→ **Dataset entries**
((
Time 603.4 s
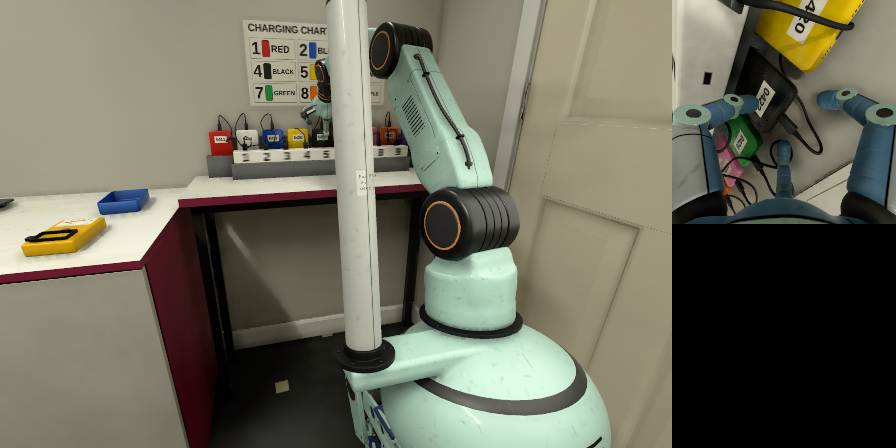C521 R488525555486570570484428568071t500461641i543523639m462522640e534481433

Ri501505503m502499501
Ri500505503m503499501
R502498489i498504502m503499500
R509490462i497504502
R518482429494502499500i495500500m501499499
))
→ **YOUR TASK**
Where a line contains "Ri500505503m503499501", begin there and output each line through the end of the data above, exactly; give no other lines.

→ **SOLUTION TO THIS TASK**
Ri500505503m503499501
R502498489i498504502m503499500
R509490462i497504502
R518482429494502499500i495500500m501499499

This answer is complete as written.